Home A computational framework to understand translational control
A computational framework to understand translational control

A computational framework to understand translational control

Ribo Ecosystem

Accurately predicting gene expression across biological contexts requires reliable and reusable data. Ribosome profiling has become a key method for measuring translation, but much of the existing data is scattered across general-purpose databases with poor metadata, limiting reuse and integrative analyses. To address this, we manually curated and uniformly reprocessed over 3,500 ribosome profiling experiments. These have been enabled by a computational ecosystem around a dedicated binary hierarchical data format to efficiently store, organize and process ribosome profiling data that we have developed. This effort provided us with a large-scale, high-quality compendium of translation efficiency (TE) data across diverse biological conditions.

Inspired by how co-expression of RNA reveals gene function and regulatory programs, we introduced the concept of translation efficiency covariation (TEC). TEC turns out to be a conserved and biologically meaningful signal, reflecting coordinated translational control. It also uncovers new regulatory mechanisms and can predict protein–protein interactions and gene functions. For instance, TEC revealed a novel regulator of glycolysis that was invisible to RNA expression and protein abundance analyses (Liu et al.).

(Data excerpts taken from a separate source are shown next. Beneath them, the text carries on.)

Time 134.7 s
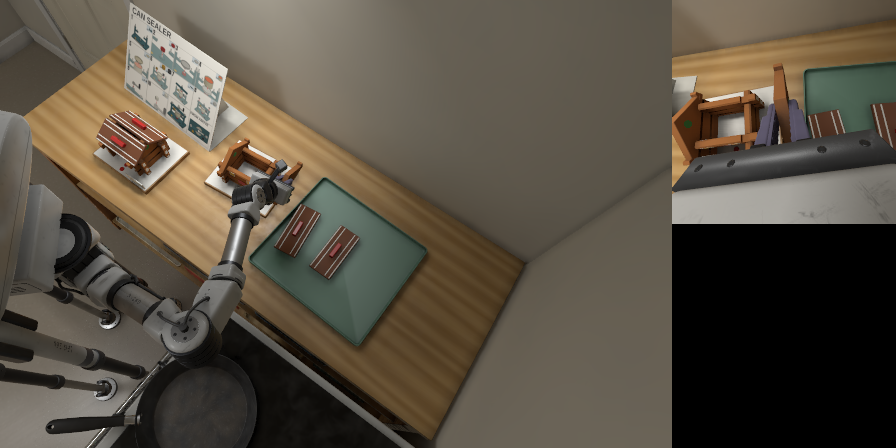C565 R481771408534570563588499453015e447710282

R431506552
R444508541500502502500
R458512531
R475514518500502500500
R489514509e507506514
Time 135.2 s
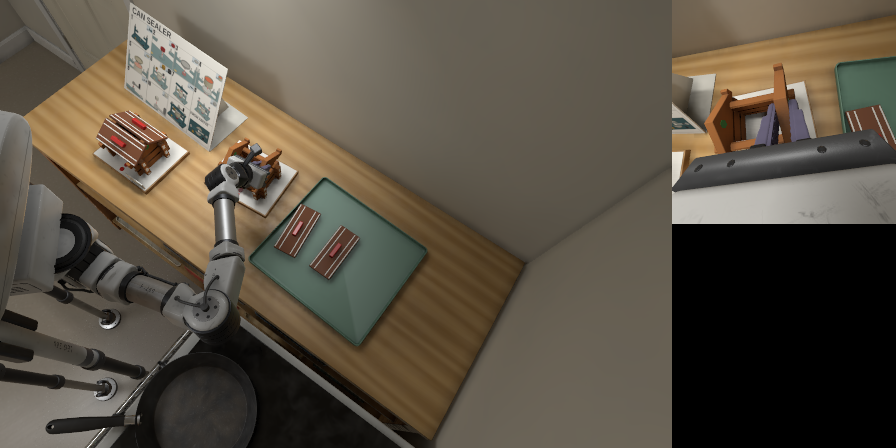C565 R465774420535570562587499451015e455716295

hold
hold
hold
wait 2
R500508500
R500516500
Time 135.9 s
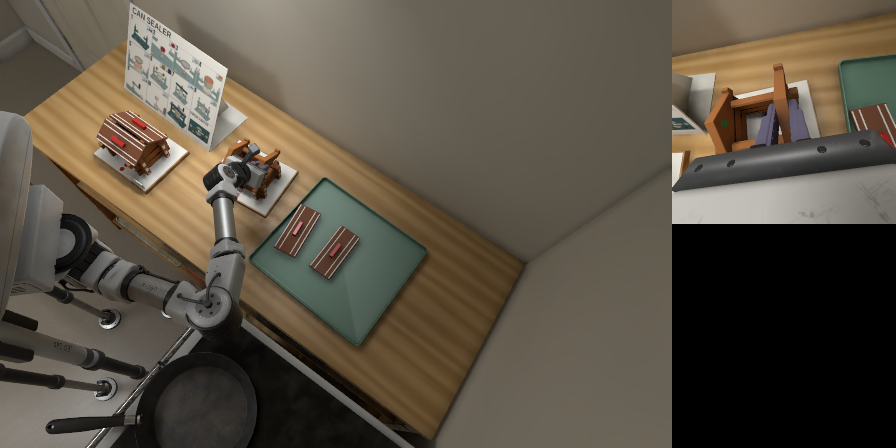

We have also developed RiboNN, a deep neural network that predicts cell-type-specific translation efficiency from full-length mRNA sequences (Zheng et al.). Trained on our large compendium, RiboNN is the most accurate model of translation to date. Beyond prediction, the model reveals sequence features linked to translation, mRNA stability, and localization. These tools and insights open the door to new applications in synthetic biology and therapeutics. RiboNN can help interpret the effects of genetic variants on translation and guide the design of optimized mRNA-based therapies, with implications for both diagnostics and treatment of genetic diseases.

We emphasize development of reusable, portable and open source software.